Simple trees may consist of just one BlockBackend and one
BlockDriverState node, where I think we can refer to this BDS as the
"root node," not to be confused with the BlockBackend "root." The
BlockBackend is a relatively new invention, so it isn't actually used
consistently everywhere yet.

In the future, we may have commands that make distinctions based on if
you want to work on the BlockBackend, the root node under the
blockbackend associated with a BDS, only the explicit node/BDS you
identify, or some combination of the above semantics.

As of right now, bitmaps can be *attached* to any arbitrary node,
though they are currently only *useful* when attached to the first
child of the BlockBackend, the root node. It's only useful currently
in cases where it is attached to the root because I've only proposed
patches for adding bitmap support to produce incrementals for Drive
Backup, which operates only on drives/devices (the root node of a tree.)

However, in the context of migrating, it could be that we want to
migrate any bitmaps attached to /any/ nodes, so we should be careful
about what names we are pulling - we don't necessarily want the name
of the root node or BlockBackend, we may want the BDS and accompanying
name of strictly the node the bitmap is attached to.
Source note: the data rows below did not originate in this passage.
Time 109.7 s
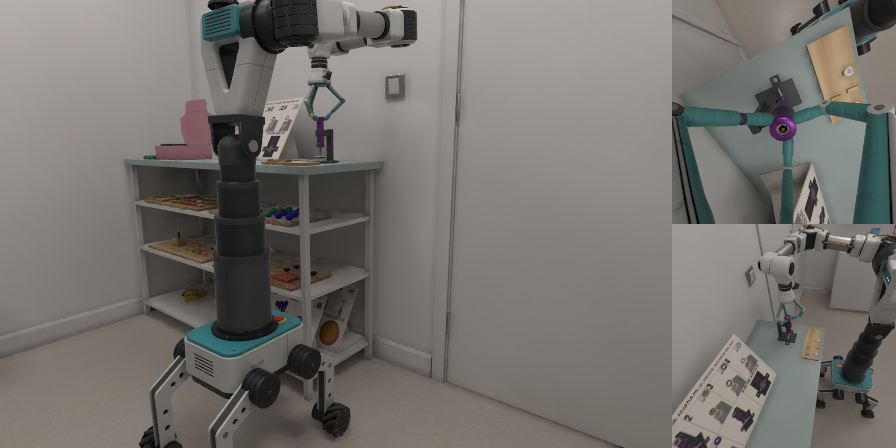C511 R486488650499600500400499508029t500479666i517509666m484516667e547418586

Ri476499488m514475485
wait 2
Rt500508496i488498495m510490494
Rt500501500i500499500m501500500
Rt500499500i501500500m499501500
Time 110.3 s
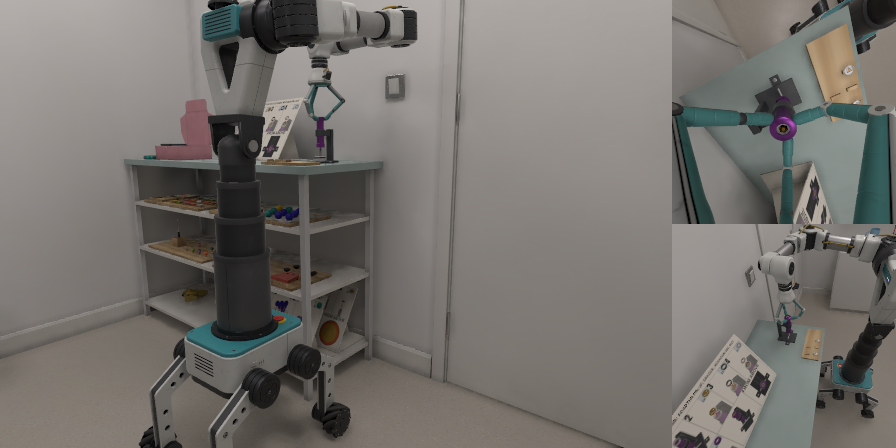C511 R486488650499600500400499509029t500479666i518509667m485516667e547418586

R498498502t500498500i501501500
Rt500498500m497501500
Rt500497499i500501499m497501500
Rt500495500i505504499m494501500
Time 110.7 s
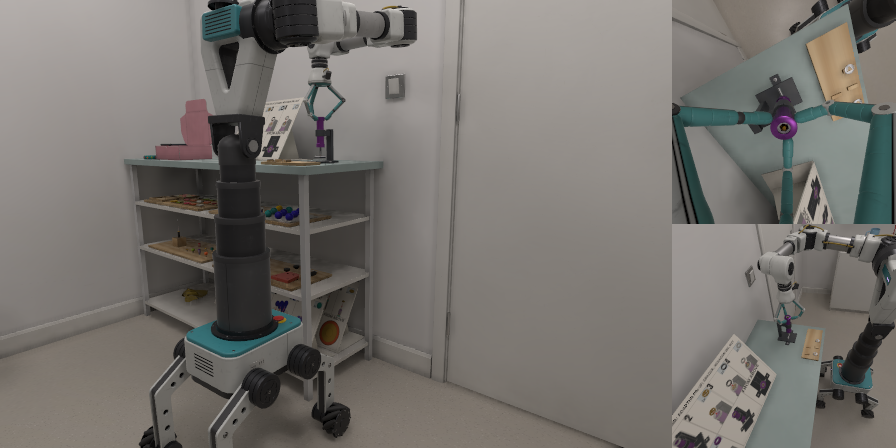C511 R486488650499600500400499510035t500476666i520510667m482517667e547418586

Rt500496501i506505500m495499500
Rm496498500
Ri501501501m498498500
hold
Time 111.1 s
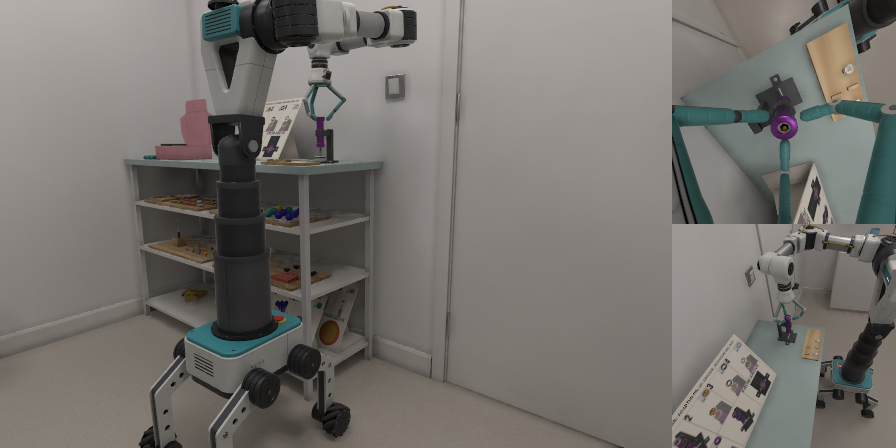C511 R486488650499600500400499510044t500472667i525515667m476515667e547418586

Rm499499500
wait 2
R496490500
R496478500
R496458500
I know other areas of the code don't provide a good example for this
distinction, yet, but the block layer people are actively working on
fixing that. (See also the back-and-forth reviews for what to name my
QMP parameters in the incremental backup patches for some overview of
this semantic transition.)

That said, We should think carefully about *which* name we want to put
in the stream and what implications it has for migration.
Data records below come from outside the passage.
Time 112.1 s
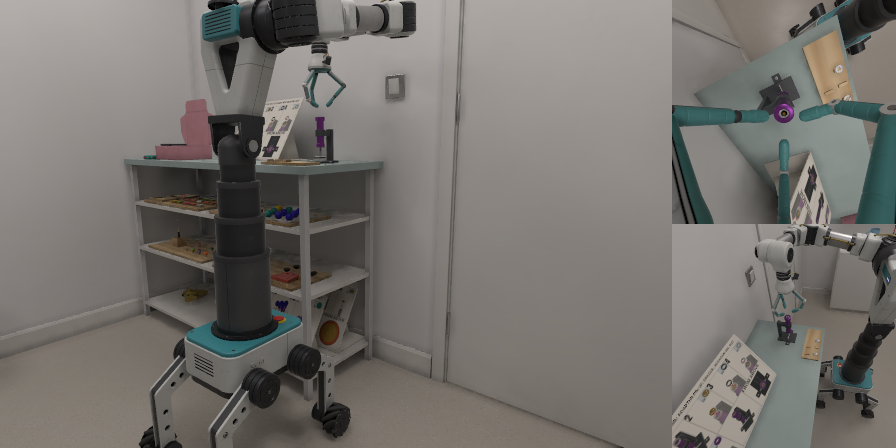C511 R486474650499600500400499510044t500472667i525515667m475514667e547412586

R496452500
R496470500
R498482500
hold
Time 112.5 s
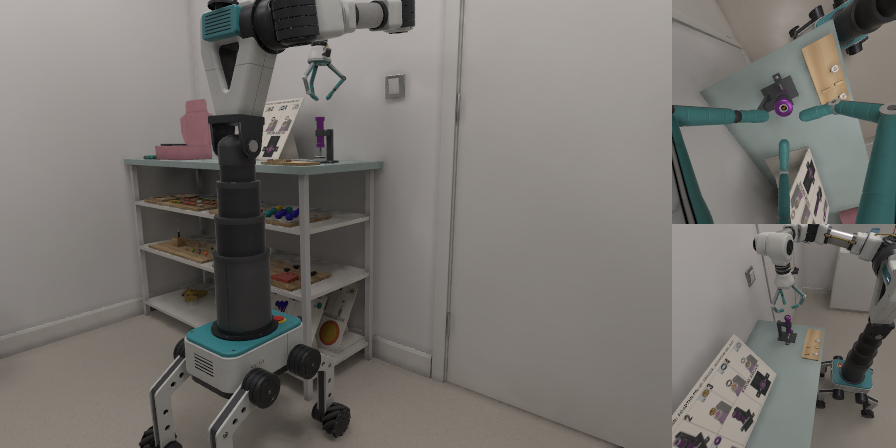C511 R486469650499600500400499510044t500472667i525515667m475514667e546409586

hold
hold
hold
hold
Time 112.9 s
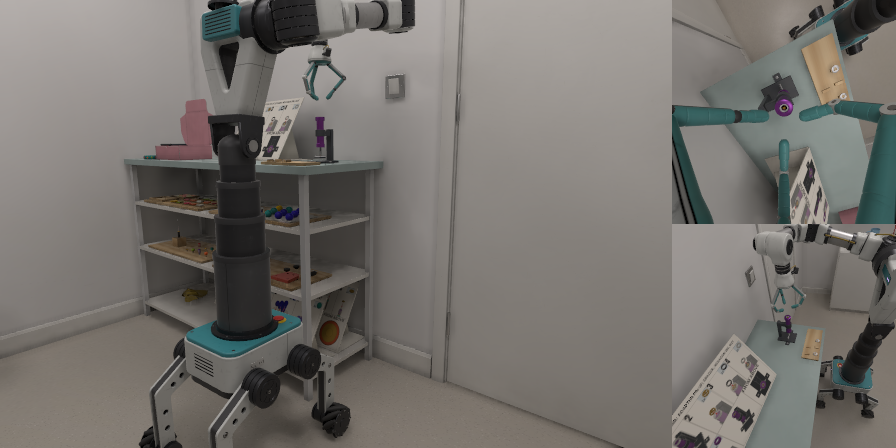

(1) bdrv_get_node_name and bdrv_find_node

This would migrate bitmaps as attached to their specific BDS. This
would mean that the node layout on the destination is either
identical, or similar enough such that no named bitmaps are attached
to a node not present on the destination.
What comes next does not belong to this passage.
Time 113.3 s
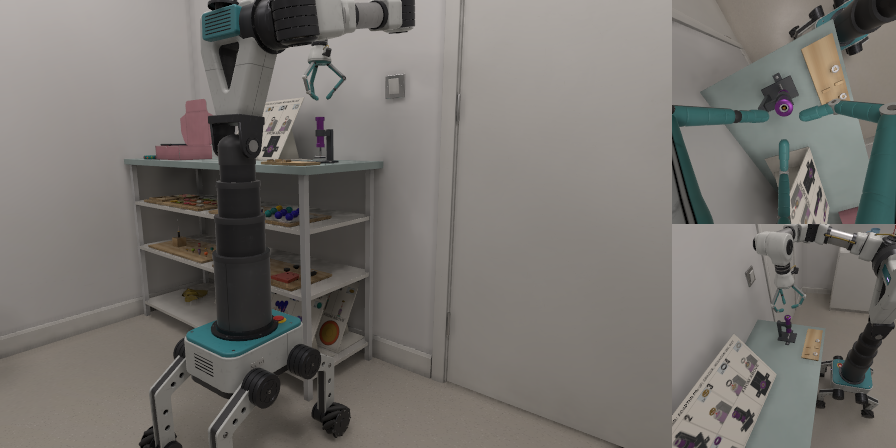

This gives us precision: bitmaps may be attached lower in the tree and
can provide more fine-grained detail for which layers have been
changed or modified during runtime.

This also gives us fragility: In cases where we transfer, say, a
complex tree of nodes and collapse it to a single destination drive,
we'd be unable to migrate bitmaps not attached to the root along with
it, because they'd have nowhere meaningful to attach.

It is perhaps somewhat unneccessary at this exact moment in time, as
well, because bitmaps are currently only useful on root nodes.

(2) bdrv_get_device_name and bdrv_lookup_bs(device_name, NULL, errp)

This would migrate any bitmaps in a tree and attach them to the entire
drive on the destination.

This is simpler: You just need to make sure that the root nodes have
the same names, which is a lot easier to manage.

This matches how drive migration currently appears to work: The entire
tree appears to be generally squashed into a single node and
transferred cluster-by-cluster, without general consideration as to
the layout of the local block tree. As we both know by now, none of
the metadata is transferred, just the data.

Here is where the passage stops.